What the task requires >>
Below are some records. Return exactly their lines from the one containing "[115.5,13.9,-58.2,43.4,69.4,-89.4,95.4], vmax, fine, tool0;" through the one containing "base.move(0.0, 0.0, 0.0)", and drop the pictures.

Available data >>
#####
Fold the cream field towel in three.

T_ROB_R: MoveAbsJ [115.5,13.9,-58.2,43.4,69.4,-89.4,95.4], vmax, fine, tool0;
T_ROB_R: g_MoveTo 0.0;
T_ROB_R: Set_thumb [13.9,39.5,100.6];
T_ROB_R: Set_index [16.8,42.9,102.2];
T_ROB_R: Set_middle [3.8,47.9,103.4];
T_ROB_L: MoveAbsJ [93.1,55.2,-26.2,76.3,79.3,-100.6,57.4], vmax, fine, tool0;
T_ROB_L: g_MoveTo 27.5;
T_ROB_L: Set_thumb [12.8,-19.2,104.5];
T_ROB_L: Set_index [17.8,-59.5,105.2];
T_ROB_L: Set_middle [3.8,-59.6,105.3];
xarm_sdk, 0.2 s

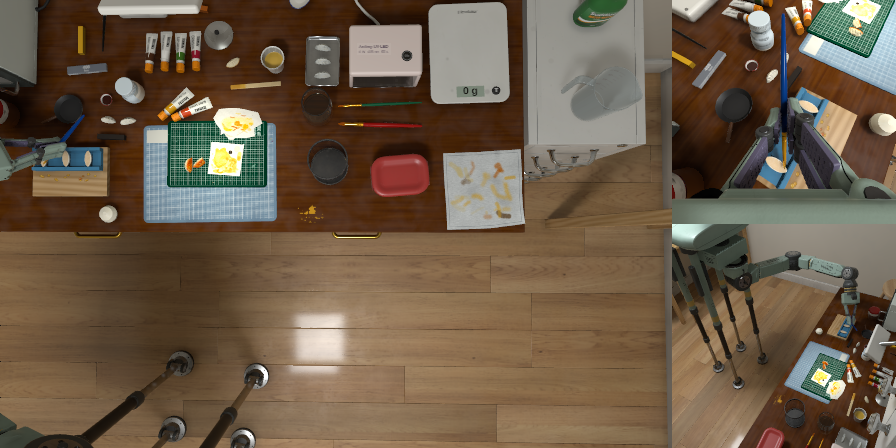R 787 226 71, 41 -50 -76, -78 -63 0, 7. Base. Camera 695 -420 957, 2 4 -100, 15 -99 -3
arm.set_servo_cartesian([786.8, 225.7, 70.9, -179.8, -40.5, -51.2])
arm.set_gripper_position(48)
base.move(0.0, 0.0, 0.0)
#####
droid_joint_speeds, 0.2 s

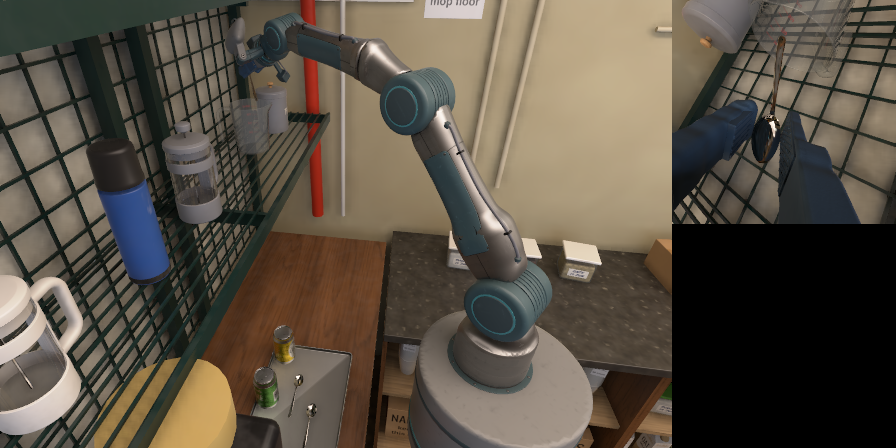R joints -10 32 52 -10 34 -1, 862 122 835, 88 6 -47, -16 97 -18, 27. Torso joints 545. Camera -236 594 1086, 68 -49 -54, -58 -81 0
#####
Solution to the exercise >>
T_ROB_R: MoveAbsJ [115.5,13.9,-58.2,43.4,69.4,-89.4,95.4], vmax, fine, tool0;
T_ROB_R: g_MoveTo 0.0;
T_ROB_R: Set_thumb [13.9,39.5,100.6];
T_ROB_R: Set_index [16.8,42.9,102.2];
T_ROB_R: Set_middle [3.8,47.9,103.4];
T_ROB_L: MoveAbsJ [93.1,55.2,-26.2,76.3,79.3,-100.6,57.4], vmax, fine, tool0;
T_ROB_L: g_MoveTo 27.5;
T_ROB_L: Set_thumb [12.8,-19.2,104.5];
T_ROB_L: Set_index [17.8,-59.5,105.2];
T_ROB_L: Set_middle [3.8,-59.6,105.3];
xarm_sdk, 0.2 s

R 787 226 71, 41 -50 -76, -78 -63 0, 7. Base. Camera 695 -420 957, 2 4 -100, 15 -99 -3
arm.set_servo_cartesian([786.8, 225.7, 70.9, -179.8, -40.5, -51.2])
arm.set_gripper_position(48)
base.move(0.0, 0.0, 0.0)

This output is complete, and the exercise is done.